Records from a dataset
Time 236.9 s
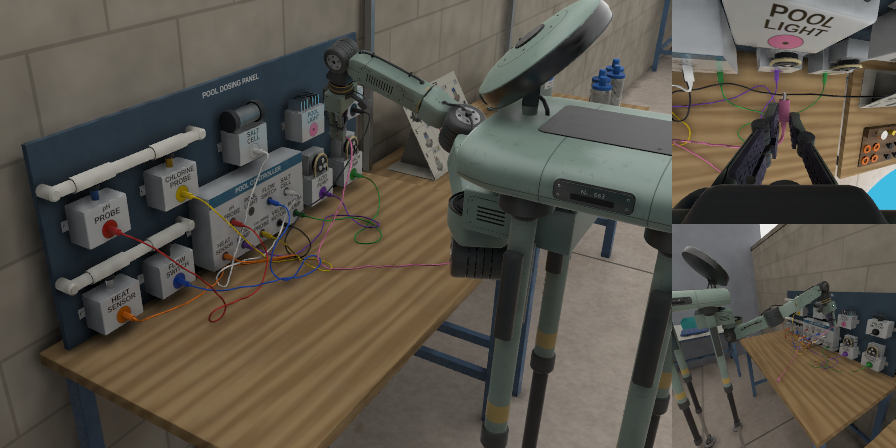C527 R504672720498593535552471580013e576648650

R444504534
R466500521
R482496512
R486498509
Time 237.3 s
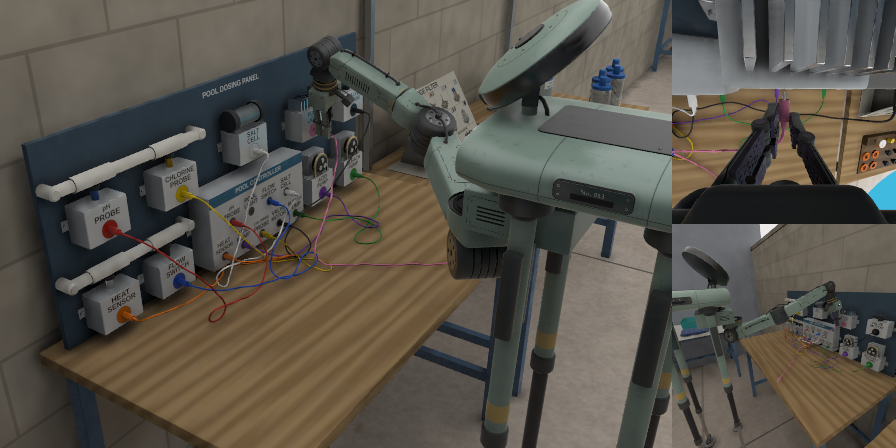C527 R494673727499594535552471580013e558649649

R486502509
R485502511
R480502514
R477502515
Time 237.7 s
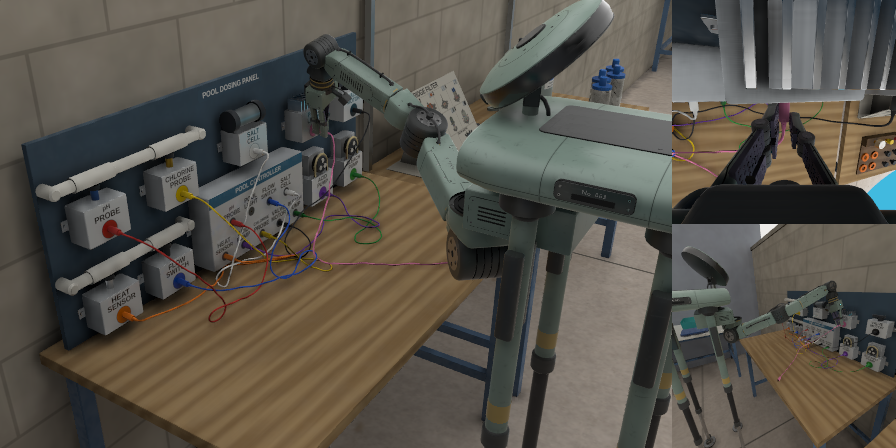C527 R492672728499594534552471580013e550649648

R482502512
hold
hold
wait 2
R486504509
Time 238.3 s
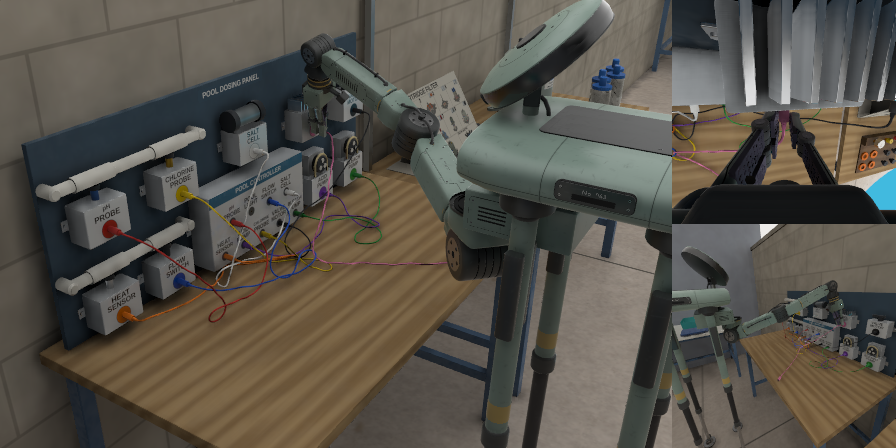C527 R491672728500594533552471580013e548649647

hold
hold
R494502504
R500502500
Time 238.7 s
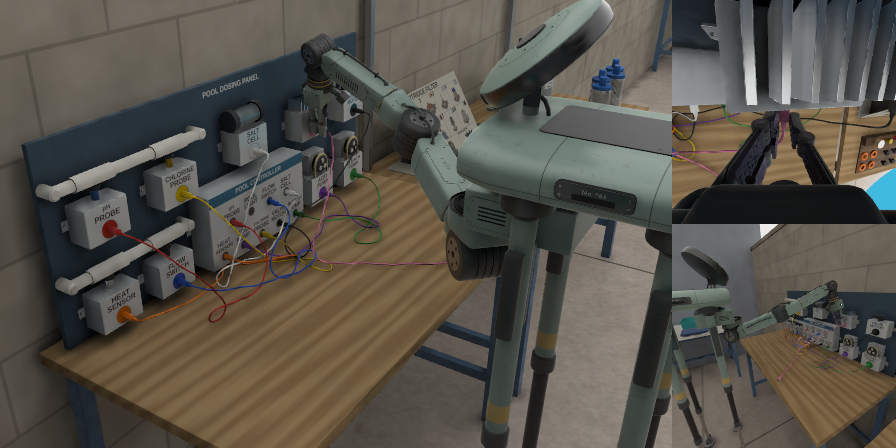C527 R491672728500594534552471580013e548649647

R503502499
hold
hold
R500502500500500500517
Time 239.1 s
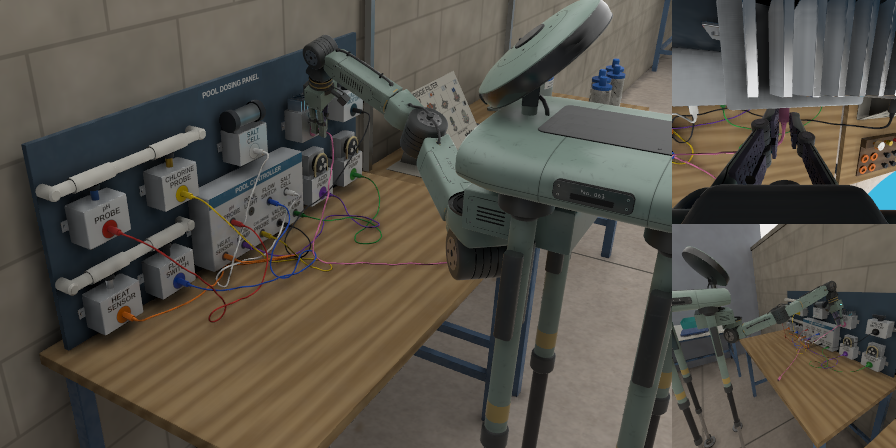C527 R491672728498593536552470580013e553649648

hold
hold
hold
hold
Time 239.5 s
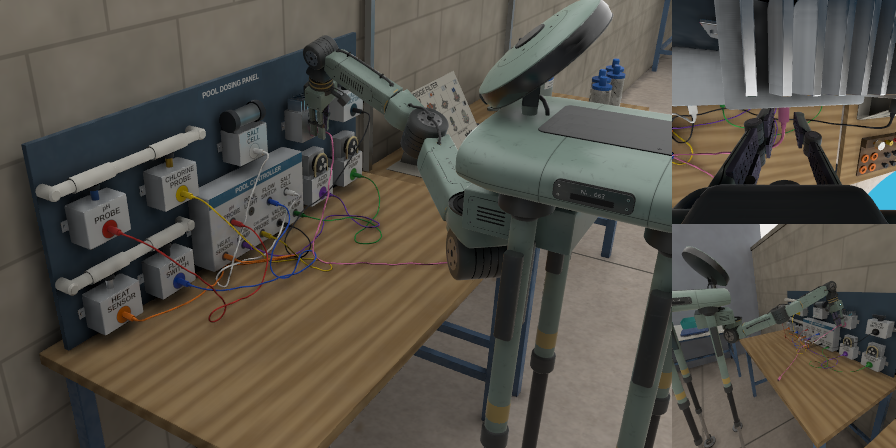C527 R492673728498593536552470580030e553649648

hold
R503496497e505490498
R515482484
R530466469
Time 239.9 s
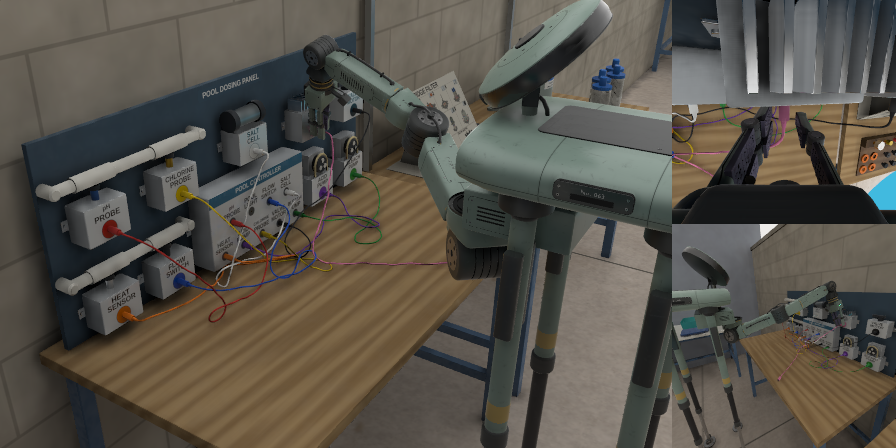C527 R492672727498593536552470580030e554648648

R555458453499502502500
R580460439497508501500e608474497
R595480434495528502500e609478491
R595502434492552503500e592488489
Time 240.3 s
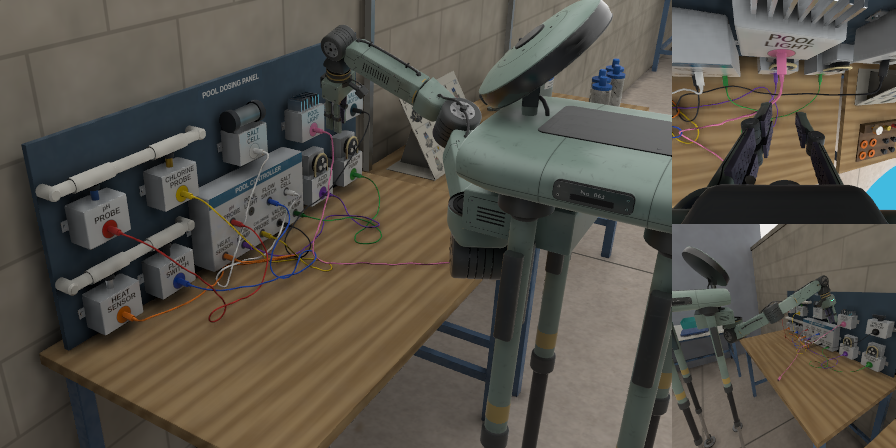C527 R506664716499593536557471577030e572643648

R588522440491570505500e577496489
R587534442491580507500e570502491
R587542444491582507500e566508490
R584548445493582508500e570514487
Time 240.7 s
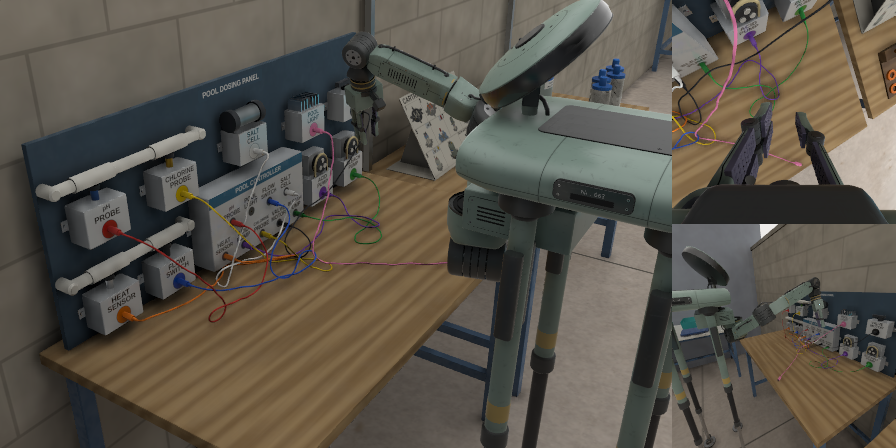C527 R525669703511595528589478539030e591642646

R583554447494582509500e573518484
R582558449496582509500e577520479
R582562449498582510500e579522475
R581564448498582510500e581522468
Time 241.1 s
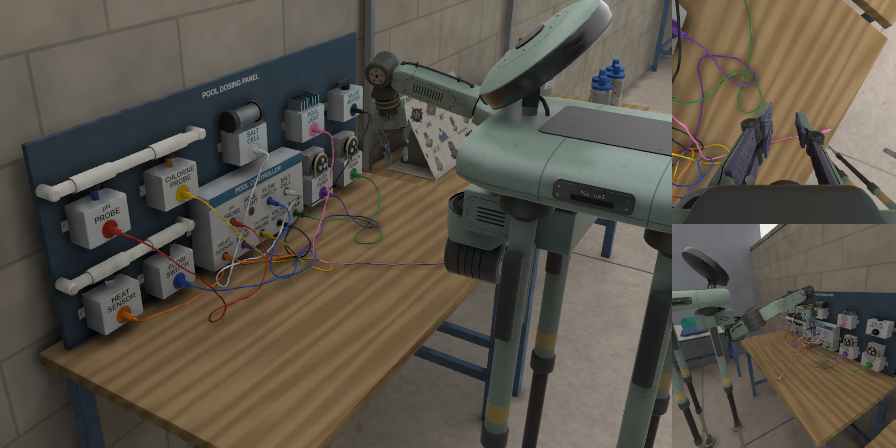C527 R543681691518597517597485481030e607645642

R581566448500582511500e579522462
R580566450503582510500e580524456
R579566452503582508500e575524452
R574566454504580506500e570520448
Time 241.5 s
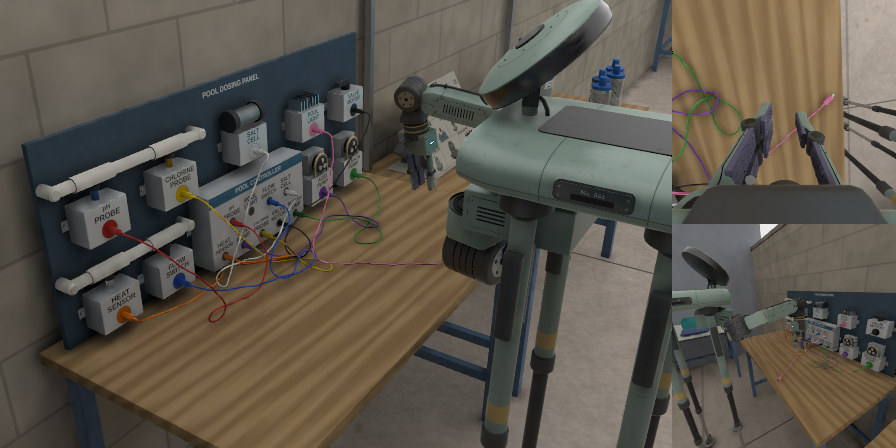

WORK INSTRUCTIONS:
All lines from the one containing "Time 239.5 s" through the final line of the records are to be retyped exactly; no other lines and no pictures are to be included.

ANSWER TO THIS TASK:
Time 239.5 s
C527 R492673728498593536552470580030e553649648

hold
R503496497e505490498
R515482484
R530466469
Time 239.9 s
C527 R492672727498593536552470580030e554648648

R555458453499502502500
R580460439497508501500e608474497
R595480434495528502500e609478491
R595502434492552503500e592488489
Time 240.3 s
C527 R506664716499593536557471577030e572643648

R588522440491570505500e577496489
R587534442491580507500e570502491
R587542444491582507500e566508490
R584548445493582508500e570514487
Time 240.7 s
C527 R525669703511595528589478539030e591642646

R583554447494582509500e573518484
R582558449496582509500e577520479
R582562449498582510500e579522475
R581564448498582510500e581522468
Time 241.1 s
C527 R543681691518597517597485481030e607645642

R581566448500582511500e579522462
R580566450503582510500e580524456
R579566452503582508500e575524452
R574566454504580506500e570520448
Time 241.5 s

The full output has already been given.